Each semester, Caree Cotwright engages students in her “Nutrition Education Methods” service-learning course, where they learn about and apply nutrition knowledge through work with community partners such as the Athens Community Council on Aging, the Clarke County School District and the Food Bank of Northeast Georgia.

Cotwright’s students develop and implement nutrition lessons for preschool children using costumes and entertainment, provide food demonstrations and healthy recipes for older adults, and support food distributions and programming with the food bank.

A 2014-2015 Service-Learning Fellow, Cotwright also has published and presented nationally on her model program and received grant support for her outreach and research from the Robert Wood Johnson Foundation and the U.S. Department of Agriculture. 

Elizabeth Davis

For more than 10 years, Elizabeth Davis has integrated community-based projects into her “Writing for the Web” and her “Writing and Community” courses, allowing students to learn more about communities across the state while developing their writing and rhetorical skills.

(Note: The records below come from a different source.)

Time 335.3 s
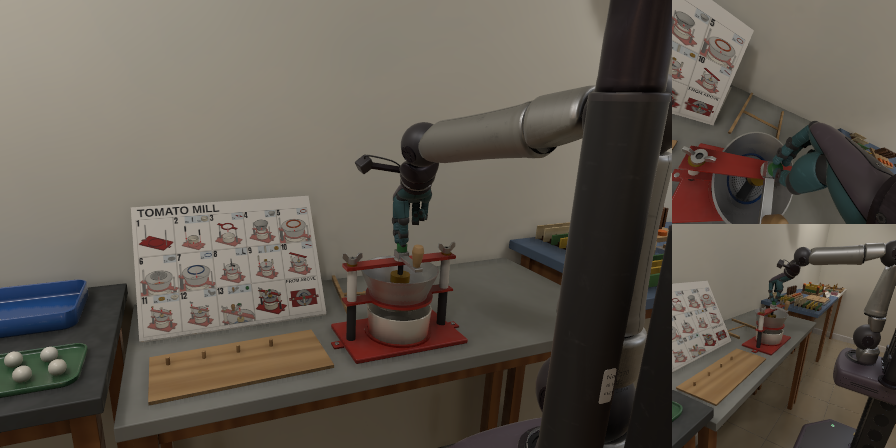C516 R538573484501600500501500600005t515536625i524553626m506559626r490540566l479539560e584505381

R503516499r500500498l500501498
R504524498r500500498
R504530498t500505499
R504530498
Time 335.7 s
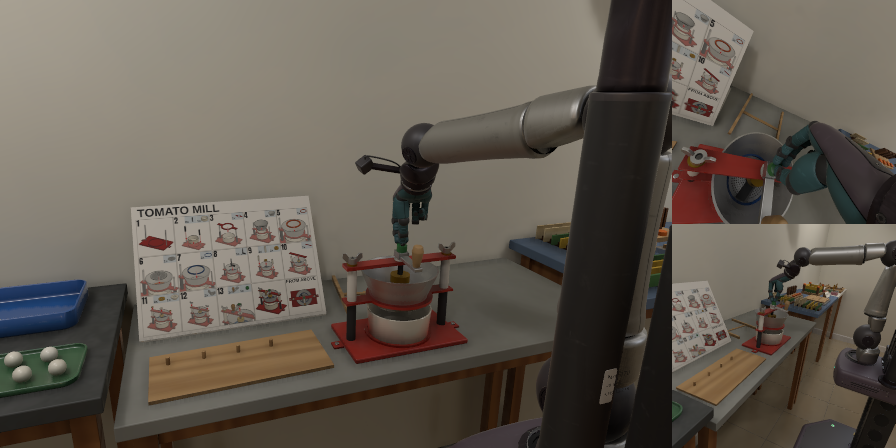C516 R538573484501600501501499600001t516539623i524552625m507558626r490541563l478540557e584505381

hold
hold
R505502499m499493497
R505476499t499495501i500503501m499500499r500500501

Her students have partnered with Archway Partnership communities to address real-world needs such as website redesign guidance for Candler, Pulaski and Clayton counties; documenting the history of the Hart County Training School; and creation of a “Traditions Highway” publication to enhance tourism for rural towns and communities along Georgia Highway 15.

A former Service-Learning Fellow and Special Collections Libraries Fellow, Davis also presents nationally on her work, mentors other Service-Learning Fellows and is part of the Service-Learning Research Faculty Learning Community.

Cecilia Herles

Since 2010, Cecilia Herles has engaged hundreds of students in service-learning through two courses she developed in women’s studies. 

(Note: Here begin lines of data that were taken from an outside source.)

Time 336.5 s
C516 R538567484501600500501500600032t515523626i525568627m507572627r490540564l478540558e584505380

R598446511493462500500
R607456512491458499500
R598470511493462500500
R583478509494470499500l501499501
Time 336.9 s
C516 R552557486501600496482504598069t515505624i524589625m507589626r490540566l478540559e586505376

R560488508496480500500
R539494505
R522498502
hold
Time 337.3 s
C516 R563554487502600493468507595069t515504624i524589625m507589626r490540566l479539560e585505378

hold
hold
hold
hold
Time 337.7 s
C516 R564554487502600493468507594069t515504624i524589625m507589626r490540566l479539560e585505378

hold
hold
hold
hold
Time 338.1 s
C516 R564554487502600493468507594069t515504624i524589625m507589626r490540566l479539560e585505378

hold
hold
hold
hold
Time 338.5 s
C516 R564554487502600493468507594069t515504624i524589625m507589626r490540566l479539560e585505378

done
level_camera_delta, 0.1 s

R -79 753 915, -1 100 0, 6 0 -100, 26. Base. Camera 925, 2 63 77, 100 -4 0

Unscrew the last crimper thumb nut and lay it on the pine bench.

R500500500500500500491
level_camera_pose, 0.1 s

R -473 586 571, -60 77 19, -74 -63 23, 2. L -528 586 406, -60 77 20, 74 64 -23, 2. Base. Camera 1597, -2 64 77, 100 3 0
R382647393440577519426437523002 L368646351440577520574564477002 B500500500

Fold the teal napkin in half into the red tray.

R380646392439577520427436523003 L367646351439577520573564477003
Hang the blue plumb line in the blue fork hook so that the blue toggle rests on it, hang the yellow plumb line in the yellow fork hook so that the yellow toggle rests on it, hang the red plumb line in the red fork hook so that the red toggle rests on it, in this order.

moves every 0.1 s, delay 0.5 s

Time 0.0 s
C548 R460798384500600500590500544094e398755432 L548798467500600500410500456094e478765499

Through her course on the “Gendered Politics of Food” as well as her “Environment, Gender, Race and Class” course, students work with community partners such as Campus Kitchen, Clarke Middle School, the Food Bank of Northeast Georgia and the Athens Land Trust to learn about environmental and social justice, better understanding the complexities of how food systems intersect with issues of access, justice and identity.

A frequent presenter on her community-based praxis, Herles was a Service-Learning Fellow in 2009-2010 and has been recognized with UGA’s Creative Teaching Award and the Sustainable UGA Outstanding Faculty Award.

Joseph Goetz

Joseph Goetz has co-authored numerous scholarly articles, chapters and books relating to innovative pedagogy for financial planning education, including service-learning.

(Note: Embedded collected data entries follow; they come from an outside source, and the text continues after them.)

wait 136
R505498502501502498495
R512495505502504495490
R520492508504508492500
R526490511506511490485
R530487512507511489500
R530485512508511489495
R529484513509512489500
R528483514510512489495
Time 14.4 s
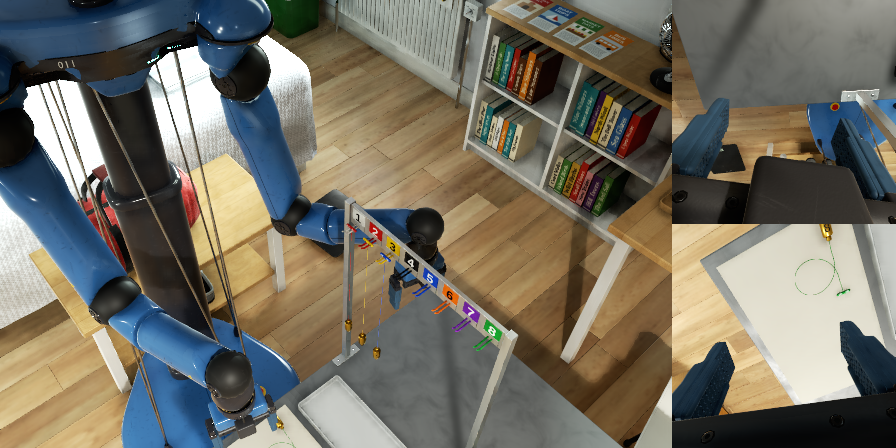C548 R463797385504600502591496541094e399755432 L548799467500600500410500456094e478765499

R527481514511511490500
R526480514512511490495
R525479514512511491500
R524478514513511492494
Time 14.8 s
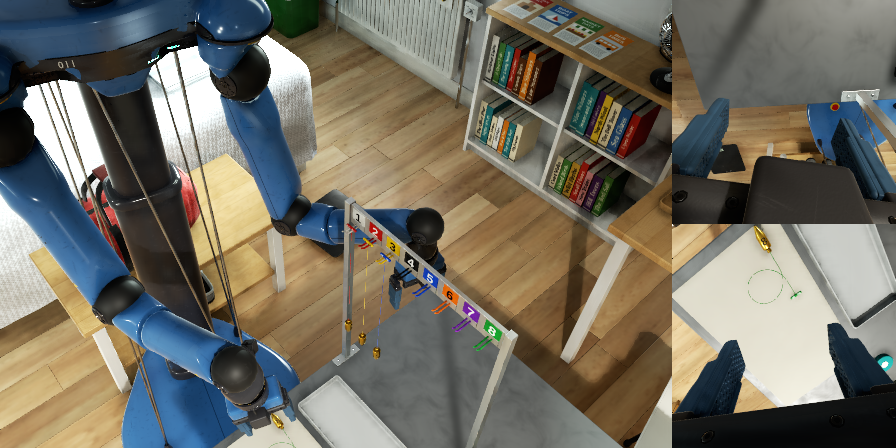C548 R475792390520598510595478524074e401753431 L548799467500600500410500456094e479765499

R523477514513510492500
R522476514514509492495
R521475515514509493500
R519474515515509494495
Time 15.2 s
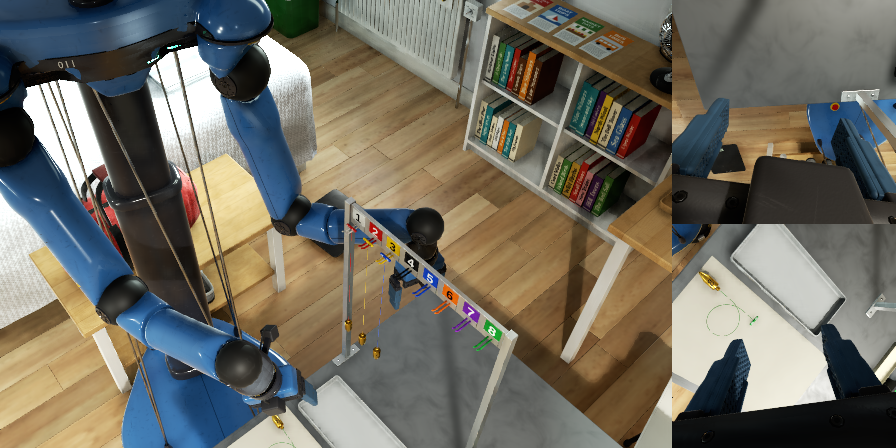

A co-founder of UGA’s ASPIRE Clinic, Goetz annually teaches the “Clinical Practicum in Financial Planning” as well as a graduate course in “Advanced Financial Counseling and Client Communication,” engaging students in service-learning with low-income clients. Integrating his scholarship with this teaching, Goetz has developed a national reputation as a pioneer in teaching innovation through experiential learning in financial planning and was recognized as the 2013 Financial Counselor of the Year by the Association of Financial Counseling and Planning Education. A past Service-Learning Fellow and Lilly Fellow, Goetz also co-wrote a successful grant proposal to the Charles Schwab Foundation in support of expanding the capacity of the financial planning program’s public outreach and experiential learning opportunities.